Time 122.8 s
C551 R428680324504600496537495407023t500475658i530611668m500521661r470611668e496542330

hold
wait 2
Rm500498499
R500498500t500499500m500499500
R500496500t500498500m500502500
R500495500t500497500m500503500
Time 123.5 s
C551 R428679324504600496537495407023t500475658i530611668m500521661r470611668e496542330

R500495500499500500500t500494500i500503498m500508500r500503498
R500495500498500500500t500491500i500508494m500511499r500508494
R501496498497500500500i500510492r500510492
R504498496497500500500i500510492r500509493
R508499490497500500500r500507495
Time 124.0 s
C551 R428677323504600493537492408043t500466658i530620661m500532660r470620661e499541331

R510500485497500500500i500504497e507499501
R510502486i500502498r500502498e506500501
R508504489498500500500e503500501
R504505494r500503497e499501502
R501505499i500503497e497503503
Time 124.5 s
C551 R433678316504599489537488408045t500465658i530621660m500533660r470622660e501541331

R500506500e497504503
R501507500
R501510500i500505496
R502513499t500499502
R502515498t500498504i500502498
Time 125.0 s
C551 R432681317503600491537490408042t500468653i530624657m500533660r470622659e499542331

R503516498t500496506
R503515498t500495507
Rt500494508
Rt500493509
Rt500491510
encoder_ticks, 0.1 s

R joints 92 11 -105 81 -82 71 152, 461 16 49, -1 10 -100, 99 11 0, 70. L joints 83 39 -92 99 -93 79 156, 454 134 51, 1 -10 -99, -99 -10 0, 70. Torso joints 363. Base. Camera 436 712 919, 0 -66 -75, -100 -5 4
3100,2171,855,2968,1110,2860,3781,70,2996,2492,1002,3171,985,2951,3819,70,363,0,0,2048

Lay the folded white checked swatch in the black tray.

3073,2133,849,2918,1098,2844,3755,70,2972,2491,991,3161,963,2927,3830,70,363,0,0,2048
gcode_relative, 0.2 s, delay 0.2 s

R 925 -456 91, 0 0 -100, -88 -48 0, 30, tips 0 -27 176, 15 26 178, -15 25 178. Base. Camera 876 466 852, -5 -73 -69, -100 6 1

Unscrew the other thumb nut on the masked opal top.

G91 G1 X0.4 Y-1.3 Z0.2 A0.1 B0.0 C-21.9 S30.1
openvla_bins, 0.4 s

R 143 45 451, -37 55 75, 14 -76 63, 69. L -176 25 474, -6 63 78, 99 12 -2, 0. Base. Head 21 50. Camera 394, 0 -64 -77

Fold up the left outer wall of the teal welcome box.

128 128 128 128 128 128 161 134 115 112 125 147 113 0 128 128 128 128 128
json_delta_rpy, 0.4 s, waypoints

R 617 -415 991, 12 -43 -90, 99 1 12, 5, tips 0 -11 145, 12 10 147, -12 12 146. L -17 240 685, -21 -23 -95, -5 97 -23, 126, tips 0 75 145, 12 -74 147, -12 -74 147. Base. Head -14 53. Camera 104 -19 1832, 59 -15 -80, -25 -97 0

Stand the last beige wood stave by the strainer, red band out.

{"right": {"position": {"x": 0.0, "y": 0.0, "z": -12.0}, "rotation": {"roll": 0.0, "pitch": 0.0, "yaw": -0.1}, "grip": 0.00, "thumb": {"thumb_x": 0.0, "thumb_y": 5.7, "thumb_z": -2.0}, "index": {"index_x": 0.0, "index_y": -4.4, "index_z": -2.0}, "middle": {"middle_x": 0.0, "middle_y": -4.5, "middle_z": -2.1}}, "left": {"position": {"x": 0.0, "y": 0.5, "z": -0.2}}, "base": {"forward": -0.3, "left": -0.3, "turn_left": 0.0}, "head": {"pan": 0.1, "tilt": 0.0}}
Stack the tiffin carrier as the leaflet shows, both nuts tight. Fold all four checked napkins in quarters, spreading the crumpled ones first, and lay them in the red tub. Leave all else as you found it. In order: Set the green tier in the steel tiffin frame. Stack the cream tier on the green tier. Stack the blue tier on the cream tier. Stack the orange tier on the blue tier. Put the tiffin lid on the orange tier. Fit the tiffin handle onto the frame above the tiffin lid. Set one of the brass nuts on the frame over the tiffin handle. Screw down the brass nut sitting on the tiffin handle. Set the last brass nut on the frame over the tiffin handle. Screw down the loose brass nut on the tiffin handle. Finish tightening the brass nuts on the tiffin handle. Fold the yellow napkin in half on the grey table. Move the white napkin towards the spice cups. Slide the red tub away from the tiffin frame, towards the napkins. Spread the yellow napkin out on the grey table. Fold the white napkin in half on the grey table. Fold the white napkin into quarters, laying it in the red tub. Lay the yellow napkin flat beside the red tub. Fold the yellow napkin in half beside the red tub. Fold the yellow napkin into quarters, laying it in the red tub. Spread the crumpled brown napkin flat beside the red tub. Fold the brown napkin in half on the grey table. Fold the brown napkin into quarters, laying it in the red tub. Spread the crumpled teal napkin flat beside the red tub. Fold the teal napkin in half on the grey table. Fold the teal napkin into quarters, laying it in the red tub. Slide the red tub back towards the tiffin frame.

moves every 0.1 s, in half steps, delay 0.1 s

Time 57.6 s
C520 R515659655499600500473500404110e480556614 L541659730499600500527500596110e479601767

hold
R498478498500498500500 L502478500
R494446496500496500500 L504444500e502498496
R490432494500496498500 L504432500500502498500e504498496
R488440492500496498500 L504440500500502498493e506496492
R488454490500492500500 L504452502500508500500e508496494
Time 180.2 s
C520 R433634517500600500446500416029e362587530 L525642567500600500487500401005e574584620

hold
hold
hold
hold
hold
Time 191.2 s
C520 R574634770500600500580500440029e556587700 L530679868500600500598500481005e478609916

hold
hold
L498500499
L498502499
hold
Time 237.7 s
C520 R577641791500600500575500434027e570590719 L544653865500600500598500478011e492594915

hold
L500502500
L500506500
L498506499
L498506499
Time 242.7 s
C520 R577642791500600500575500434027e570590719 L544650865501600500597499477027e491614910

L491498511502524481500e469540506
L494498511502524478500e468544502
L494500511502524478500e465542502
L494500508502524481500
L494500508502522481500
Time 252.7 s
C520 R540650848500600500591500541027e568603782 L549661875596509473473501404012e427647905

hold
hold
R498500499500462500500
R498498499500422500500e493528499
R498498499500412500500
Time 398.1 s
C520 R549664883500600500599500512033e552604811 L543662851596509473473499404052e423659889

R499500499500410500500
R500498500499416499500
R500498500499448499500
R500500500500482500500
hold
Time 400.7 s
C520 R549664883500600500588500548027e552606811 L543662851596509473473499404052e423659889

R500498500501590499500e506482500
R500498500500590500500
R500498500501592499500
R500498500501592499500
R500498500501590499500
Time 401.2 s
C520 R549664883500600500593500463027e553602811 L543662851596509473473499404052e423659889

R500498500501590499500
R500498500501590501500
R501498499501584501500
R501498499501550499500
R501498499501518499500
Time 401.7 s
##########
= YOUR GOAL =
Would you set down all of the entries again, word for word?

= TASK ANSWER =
Time 122.8 s
C551 R428680324504600496537495407023t500475658i530611668m500521661r470611668e496542330

hold
wait 2
Rm500498499
R500498500t500499500m500499500
R500496500t500498500m500502500
R500495500t500497500m500503500
Time 123.5 s
C551 R428679324504600496537495407023t500475658i530611668m500521661r470611668e496542330

R500495500499500500500t500494500i500503498m500508500r500503498
R500495500498500500500t500491500i500508494m500511499r500508494
R501496498497500500500i500510492r500510492
R504498496497500500500i500510492r500509493
R508499490497500500500r500507495
Time 124.0 s
C551 R428677323504600493537492408043t500466658i530620661m500532660r470620661e499541331

R510500485497500500500i500504497e507499501
R510502486i500502498r500502498e506500501
R508504489498500500500e503500501
R504505494r500503497e499501502
R501505499i500503497e497503503
Time 124.5 s
C551 R433678316504599489537488408045t500465658i530621660m500533660r470622660e501541331

R500506500e497504503
R501507500
R501510500i500505496
R502513499t500499502
R502515498t500498504i500502498
Time 125.0 s
C551 R432681317503600491537490408042t500468653i530624657m500533660r470622659e499542331

R503516498t500496506
R503515498t500495507
Rt500494508
Rt500493509
Rt500491510
encoder_ticks, 0.1 s

R joints 92 11 -105 81 -82 71 152, 461 16 49, -1 10 -100, 99 11 0, 70. L joints 83 39 -92 99 -93 79 156, 454 134 51, 1 -10 -99, -99 -10 0, 70. Torso joints 363. Base. Camera 436 712 919, 0 -66 -75, -100 -5 4
3100,2171,855,2968,1110,2860,3781,70,2996,2492,1002,3171,985,2951,3819,70,363,0,0,2048

Lay the folded white checked swatch in the black tray.

3073,2133,849,2918,1098,2844,3755,70,2972,2491,991,3161,963,2927,3830,70,363,0,0,2048
gcode_relative, 0.2 s, delay 0.2 s

R 925 -456 91, 0 0 -100, -88 -48 0, 30, tips 0 -27 176, 15 26 178, -15 25 178. Base. Camera 876 466 852, -5 -73 -69, -100 6 1

Unscrew the other thumb nut on the masked opal top.

G91 G1 X0.4 Y-1.3 Z0.2 A0.1 B0.0 C-21.9 S30.1
openvla_bins, 0.4 s

R 143 45 451, -37 55 75, 14 -76 63, 69. L -176 25 474, -6 63 78, 99 12 -2, 0. Base. Head 21 50. Camera 394, 0 -64 -77

Fold up the left outer wall of the teal welcome box.

128 128 128 128 128 128 161 134 115 112 125 147 113 0 128 128 128 128 128
json_delta_rpy, 0.4 s, waypoints

R 617 -415 991, 12 -43 -90, 99 1 12, 5, tips 0 -11 145, 12 10 147, -12 12 146. L -17 240 685, -21 -23 -95, -5 97 -23, 126, tips 0 75 145, 12 -74 147, -12 -74 147. Base. Head -14 53. Camera 104 -19 1832, 59 -15 -80, -25 -97 0

Stand the last beige wood stave by the strainer, red band out.

{"right": {"position": {"x": 0.0, "y": 0.0, "z": -12.0}, "rotation": {"roll": 0.0, "pitch": 0.0, "yaw": -0.1}, "grip": 0.00, "thumb": {"thumb_x": 0.0, "thumb_y": 5.7, "thumb_z": -2.0}, "index": {"index_x": 0.0, "index_y": -4.4, "index_z": -2.0}, "middle": {"middle_x": 0.0, "middle_y": -4.5, "middle_z": -2.1}}, "left": {"position": {"x": 0.0, "y": 0.5, "z": -0.2}}, "base": {"forward": -0.3, "left": -0.3, "turn_left": 0.0}, "head": {"pan": 0.1, "tilt": 0.0}}
Stack the tiffin carrier as the leaflet shows, both nuts tight. Fold all four checked napkins in quarters, spreading the crumpled ones first, and lay them in the red tub. Leave all else as you found it. In order: Set the green tier in the steel tiffin frame. Stack the cream tier on the green tier. Stack the blue tier on the cream tier. Stack the orange tier on the blue tier. Put the tiffin lid on the orange tier. Fit the tiffin handle onto the frame above the tiffin lid. Set one of the brass nuts on the frame over the tiffin handle. Screw down the brass nut sitting on the tiffin handle. Set the last brass nut on the frame over the tiffin handle. Screw down the loose brass nut on the tiffin handle. Finish tightening the brass nuts on the tiffin handle. Fold the yellow napkin in half on the grey table. Move the white napkin towards the spice cups. Slide the red tub away from the tiffin frame, towards the napkins. Spread the yellow napkin out on the grey table. Fold the white napkin in half on the grey table. Fold the white napkin into quarters, laying it in the red tub. Lay the yellow napkin flat beside the red tub. Fold the yellow napkin in half beside the red tub. Fold the yellow napkin into quarters, laying it in the red tub. Spread the crumpled brown napkin flat beside the red tub. Fold the brown napkin in half on the grey table. Fold the brown napkin into quarters, laying it in the red tub. Spread the crumpled teal napkin flat beside the red tub. Fold the teal napkin in half on the grey table. Fold the teal napkin into quarters, laying it in the red tub. Slide the red tub back towards the tiffin frame.

moves every 0.1 s, in half steps, delay 0.1 s

Time 57.6 s
C520 R515659655499600500473500404110e480556614 L541659730499600500527500596110e479601767

hold
R498478498500498500500 L502478500
R494446496500496500500 L504444500e502498496
R490432494500496498500 L504432500500502498500e504498496
R488440492500496498500 L504440500500502498493e506496492
R488454490500492500500 L504452502500508500500e508496494
Time 180.2 s
C520 R433634517500600500446500416029e362587530 L525642567500600500487500401005e574584620

hold
hold
hold
hold
hold
Time 191.2 s
C520 R574634770500600500580500440029e556587700 L530679868500600500598500481005e478609916

hold
hold
L498500499
L498502499
hold
Time 237.7 s
C520 R577641791500600500575500434027e570590719 L544653865500600500598500478011e492594915

hold
L500502500
L500506500
L498506499
L498506499
Time 242.7 s
C520 R577642791500600500575500434027e570590719 L544650865501600500597499477027e491614910

L491498511502524481500e469540506
L494498511502524478500e468544502
L494500511502524478500e465542502
L494500508502524481500
L494500508502522481500
Time 252.7 s
C520 R540650848500600500591500541027e568603782 L549661875596509473473501404012e427647905

hold
hold
R498500499500462500500
R498498499500422500500e493528499
R498498499500412500500
Time 398.1 s
C520 R549664883500600500599500512033e552604811 L543662851596509473473499404052e423659889

R499500499500410500500
R500498500499416499500
R500498500499448499500
R500500500500482500500
hold
Time 400.7 s
C520 R549664883500600500588500548027e552606811 L543662851596509473473499404052e423659889

R500498500501590499500e506482500
R500498500500590500500
R500498500501592499500
R500498500501592499500
R500498500501590499500
Time 401.2 s
C520 R549664883500600500593500463027e553602811 L543662851596509473473499404052e423659889

R500498500501590499500
R500498500501590501500
R501498499501584501500
R501498499501550499500
R501498499501518499500
Time 401.7 s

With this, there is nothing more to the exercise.